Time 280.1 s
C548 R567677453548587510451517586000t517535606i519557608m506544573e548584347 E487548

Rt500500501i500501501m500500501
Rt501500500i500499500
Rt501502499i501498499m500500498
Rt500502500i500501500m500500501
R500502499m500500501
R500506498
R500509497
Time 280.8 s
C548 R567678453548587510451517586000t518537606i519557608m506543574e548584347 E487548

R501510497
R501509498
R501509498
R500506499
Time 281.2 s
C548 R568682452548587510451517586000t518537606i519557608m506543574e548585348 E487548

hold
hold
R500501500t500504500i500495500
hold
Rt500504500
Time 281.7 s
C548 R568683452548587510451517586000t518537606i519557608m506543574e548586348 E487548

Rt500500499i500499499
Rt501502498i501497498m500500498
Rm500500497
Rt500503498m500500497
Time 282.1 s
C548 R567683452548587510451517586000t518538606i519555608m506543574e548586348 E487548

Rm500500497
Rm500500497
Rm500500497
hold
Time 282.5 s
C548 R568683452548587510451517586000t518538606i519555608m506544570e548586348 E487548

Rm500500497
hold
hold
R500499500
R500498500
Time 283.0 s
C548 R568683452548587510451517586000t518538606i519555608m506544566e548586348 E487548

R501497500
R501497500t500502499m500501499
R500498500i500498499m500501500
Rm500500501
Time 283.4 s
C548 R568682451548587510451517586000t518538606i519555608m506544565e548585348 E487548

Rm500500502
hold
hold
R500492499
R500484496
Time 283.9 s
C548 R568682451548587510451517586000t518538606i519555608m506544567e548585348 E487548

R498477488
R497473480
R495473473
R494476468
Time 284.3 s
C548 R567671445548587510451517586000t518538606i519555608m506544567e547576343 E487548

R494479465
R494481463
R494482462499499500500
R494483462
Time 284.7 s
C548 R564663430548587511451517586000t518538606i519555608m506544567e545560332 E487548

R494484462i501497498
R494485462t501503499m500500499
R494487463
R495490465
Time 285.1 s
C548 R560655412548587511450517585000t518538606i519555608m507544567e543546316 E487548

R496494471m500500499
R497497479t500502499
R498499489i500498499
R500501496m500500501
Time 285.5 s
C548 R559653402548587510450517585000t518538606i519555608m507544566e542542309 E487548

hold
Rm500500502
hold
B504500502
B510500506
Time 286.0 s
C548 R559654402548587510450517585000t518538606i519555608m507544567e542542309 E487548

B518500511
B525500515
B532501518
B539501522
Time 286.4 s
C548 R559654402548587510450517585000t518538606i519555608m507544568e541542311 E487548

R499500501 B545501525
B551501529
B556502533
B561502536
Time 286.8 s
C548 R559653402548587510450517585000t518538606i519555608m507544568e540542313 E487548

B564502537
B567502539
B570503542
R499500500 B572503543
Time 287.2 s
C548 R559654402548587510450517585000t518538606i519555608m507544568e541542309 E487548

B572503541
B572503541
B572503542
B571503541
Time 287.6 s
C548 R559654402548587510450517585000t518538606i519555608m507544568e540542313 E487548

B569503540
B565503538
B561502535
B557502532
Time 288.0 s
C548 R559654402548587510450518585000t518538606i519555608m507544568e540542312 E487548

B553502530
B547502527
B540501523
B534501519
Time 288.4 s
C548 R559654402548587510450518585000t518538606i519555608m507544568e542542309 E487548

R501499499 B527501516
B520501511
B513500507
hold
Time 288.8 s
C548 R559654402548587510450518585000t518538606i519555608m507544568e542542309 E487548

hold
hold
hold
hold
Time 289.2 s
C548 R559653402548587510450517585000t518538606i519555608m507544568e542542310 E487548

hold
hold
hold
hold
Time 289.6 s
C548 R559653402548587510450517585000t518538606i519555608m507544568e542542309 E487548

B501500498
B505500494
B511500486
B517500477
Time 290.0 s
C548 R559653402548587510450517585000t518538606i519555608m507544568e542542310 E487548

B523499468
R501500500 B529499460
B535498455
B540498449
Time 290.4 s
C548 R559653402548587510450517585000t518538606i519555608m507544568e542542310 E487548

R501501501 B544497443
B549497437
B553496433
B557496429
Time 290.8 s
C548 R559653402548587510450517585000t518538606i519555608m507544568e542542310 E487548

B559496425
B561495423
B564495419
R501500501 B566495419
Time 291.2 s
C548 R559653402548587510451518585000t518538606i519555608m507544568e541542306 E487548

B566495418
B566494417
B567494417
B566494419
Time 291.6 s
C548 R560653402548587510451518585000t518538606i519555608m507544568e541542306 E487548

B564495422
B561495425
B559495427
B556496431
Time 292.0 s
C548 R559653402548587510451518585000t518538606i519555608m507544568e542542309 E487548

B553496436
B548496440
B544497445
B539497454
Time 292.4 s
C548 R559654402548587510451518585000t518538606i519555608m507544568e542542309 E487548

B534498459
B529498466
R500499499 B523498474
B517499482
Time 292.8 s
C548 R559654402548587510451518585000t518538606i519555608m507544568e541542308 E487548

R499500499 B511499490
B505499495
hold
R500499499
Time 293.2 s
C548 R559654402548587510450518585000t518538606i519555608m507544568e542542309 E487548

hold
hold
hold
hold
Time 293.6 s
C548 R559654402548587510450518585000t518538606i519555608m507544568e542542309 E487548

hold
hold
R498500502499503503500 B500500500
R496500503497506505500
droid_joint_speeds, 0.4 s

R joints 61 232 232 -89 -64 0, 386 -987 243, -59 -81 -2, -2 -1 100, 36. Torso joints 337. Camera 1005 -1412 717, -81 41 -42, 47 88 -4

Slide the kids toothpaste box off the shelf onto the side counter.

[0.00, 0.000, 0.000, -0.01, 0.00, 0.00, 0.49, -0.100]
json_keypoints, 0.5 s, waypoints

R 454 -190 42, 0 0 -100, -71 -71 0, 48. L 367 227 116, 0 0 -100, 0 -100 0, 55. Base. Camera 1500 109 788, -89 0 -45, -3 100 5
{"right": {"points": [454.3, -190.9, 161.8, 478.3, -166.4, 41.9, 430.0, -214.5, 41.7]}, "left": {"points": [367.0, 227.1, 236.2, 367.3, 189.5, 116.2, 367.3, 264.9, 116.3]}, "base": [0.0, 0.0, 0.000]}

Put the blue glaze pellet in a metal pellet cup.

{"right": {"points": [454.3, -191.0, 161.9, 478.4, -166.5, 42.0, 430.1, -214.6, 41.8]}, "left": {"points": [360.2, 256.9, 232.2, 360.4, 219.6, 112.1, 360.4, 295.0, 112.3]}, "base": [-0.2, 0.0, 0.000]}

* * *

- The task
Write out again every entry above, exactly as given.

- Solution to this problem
Time 280.1 s
C548 R567677453548587510451517586000t517535606i519557608m506544573e548584347 E487548

Rt500500501i500501501m500500501
Rt501500500i500499500
Rt501502499i501498499m500500498
Rt500502500i500501500m500500501
R500502499m500500501
R500506498
R500509497
Time 280.8 s
C548 R567678453548587510451517586000t518537606i519557608m506543574e548584347 E487548

R501510497
R501509498
R501509498
R500506499
Time 281.2 s
C548 R568682452548587510451517586000t518537606i519557608m506543574e548585348 E487548

hold
hold
R500501500t500504500i500495500
hold
Rt500504500
Time 281.7 s
C548 R568683452548587510451517586000t518537606i519557608m506543574e548586348 E487548

Rt500500499i500499499
Rt501502498i501497498m500500498
Rm500500497
Rt500503498m500500497
Time 282.1 s
C548 R567683452548587510451517586000t518538606i519555608m506543574e548586348 E487548

Rm500500497
Rm500500497
Rm500500497
hold
Time 282.5 s
C548 R568683452548587510451517586000t518538606i519555608m506544570e548586348 E487548

Rm500500497
hold
hold
R500499500
R500498500
Time 283.0 s
C548 R568683452548587510451517586000t518538606i519555608m506544566e548586348 E487548

R501497500
R501497500t500502499m500501499
R500498500i500498499m500501500
Rm500500501
Time 283.4 s
C548 R568682451548587510451517586000t518538606i519555608m506544565e548585348 E487548

Rm500500502
hold
hold
R500492499
R500484496
Time 283.9 s
C548 R568682451548587510451517586000t518538606i519555608m506544567e548585348 E487548

R498477488
R497473480
R495473473
R494476468
Time 284.3 s
C548 R567671445548587510451517586000t518538606i519555608m506544567e547576343 E487548

R494479465
R494481463
R494482462499499500500
R494483462
Time 284.7 s
C548 R564663430548587511451517586000t518538606i519555608m506544567e545560332 E487548

R494484462i501497498
R494485462t501503499m500500499
R494487463
R495490465
Time 285.1 s
C548 R560655412548587511450517585000t518538606i519555608m507544567e543546316 E487548

R496494471m500500499
R497497479t500502499
R498499489i500498499
R500501496m500500501
Time 285.5 s
C548 R559653402548587510450517585000t518538606i519555608m507544566e542542309 E487548

hold
Rm500500502
hold
B504500502
B510500506
Time 286.0 s
C548 R559654402548587510450517585000t518538606i519555608m507544567e542542309 E487548

B518500511
B525500515
B532501518
B539501522
Time 286.4 s
C548 R559654402548587510450517585000t518538606i519555608m507544568e541542311 E487548

R499500501 B545501525
B551501529
B556502533
B561502536
Time 286.8 s
C548 R559653402548587510450517585000t518538606i519555608m507544568e540542313 E487548

B564502537
B567502539
B570503542
R499500500 B572503543
Time 287.2 s
C548 R559654402548587510450517585000t518538606i519555608m507544568e541542309 E487548

B572503541
B572503541
B572503542
B571503541
Time 287.6 s
C548 R559654402548587510450517585000t518538606i519555608m507544568e540542313 E487548

B569503540
B565503538
B561502535
B557502532
Time 288.0 s
C548 R559654402548587510450518585000t518538606i519555608m507544568e540542312 E487548

B553502530
B547502527
B540501523
B534501519
Time 288.4 s
C548 R559654402548587510450518585000t518538606i519555608m507544568e542542309 E487548

R501499499 B527501516
B520501511
B513500507
hold
Time 288.8 s
C548 R559654402548587510450518585000t518538606i519555608m507544568e542542309 E487548

hold
hold
hold
hold
Time 289.2 s
C548 R559653402548587510450517585000t518538606i519555608m507544568e542542310 E487548

hold
hold
hold
hold
Time 289.6 s
C548 R559653402548587510450517585000t518538606i519555608m507544568e542542309 E487548

B501500498
B505500494
B511500486
B517500477
Time 290.0 s
C548 R559653402548587510450517585000t518538606i519555608m507544568e542542310 E487548

B523499468
R501500500 B529499460
B535498455
B540498449
Time 290.4 s
C548 R559653402548587510450517585000t518538606i519555608m507544568e542542310 E487548

R501501501 B544497443
B549497437
B553496433
B557496429
Time 290.8 s
C548 R559653402548587510450517585000t518538606i519555608m507544568e542542310 E487548

B559496425
B561495423
B564495419
R501500501 B566495419
Time 291.2 s
C548 R559653402548587510451518585000t518538606i519555608m507544568e541542306 E487548

B566495418
B566494417
B567494417
B566494419
Time 291.6 s
C548 R560653402548587510451518585000t518538606i519555608m507544568e541542306 E487548

B564495422
B561495425
B559495427
B556496431
Time 292.0 s
C548 R559653402548587510451518585000t518538606i519555608m507544568e542542309 E487548

B553496436
B548496440
B544497445
B539497454
Time 292.4 s
C548 R559654402548587510451518585000t518538606i519555608m507544568e542542309 E487548

B534498459
B529498466
R500499499 B523498474
B517499482
Time 292.8 s
C548 R559654402548587510451518585000t518538606i519555608m507544568e541542308 E487548

R499500499 B511499490
B505499495
hold
R500499499
Time 293.2 s
C548 R559654402548587510450518585000t518538606i519555608m507544568e542542309 E487548

hold
hold
hold
hold
Time 293.6 s
C548 R559654402548587510450518585000t518538606i519555608m507544568e542542309 E487548

hold
hold
R498500502499503503500 B500500500
R496500503497506505500
droid_joint_speeds, 0.4 s

R joints 61 232 232 -89 -64 0, 386 -987 243, -59 -81 -2, -2 -1 100, 36. Torso joints 337. Camera 1005 -1412 717, -81 41 -42, 47 88 -4

Slide the kids toothpaste box off the shelf onto the side counter.

[0.00, 0.000, 0.000, -0.01, 0.00, 0.00, 0.49, -0.100]
json_keypoints, 0.5 s, waypoints

R 454 -190 42, 0 0 -100, -71 -71 0, 48. L 367 227 116, 0 0 -100, 0 -100 0, 55. Base. Camera 1500 109 788, -89 0 -45, -3 100 5
{"right": {"points": [454.3, -190.9, 161.8, 478.3, -166.4, 41.9, 430.0, -214.5, 41.7]}, "left": {"points": [367.0, 227.1, 236.2, 367.3, 189.5, 116.2, 367.3, 264.9, 116.3]}, "base": [0.0, 0.0, 0.000]}

Put the blue glaze pellet in a metal pellet cup.

{"right": {"points": [454.3, -191.0, 161.9, 478.4, -166.5, 42.0, 430.1, -214.6, 41.8]}, "left": {"points": [360.2, 256.9, 232.2, 360.4, 219.6, 112.1, 360.4, 295.0, 112.3]}, "base": [-0.2, 0.0, 0.000]}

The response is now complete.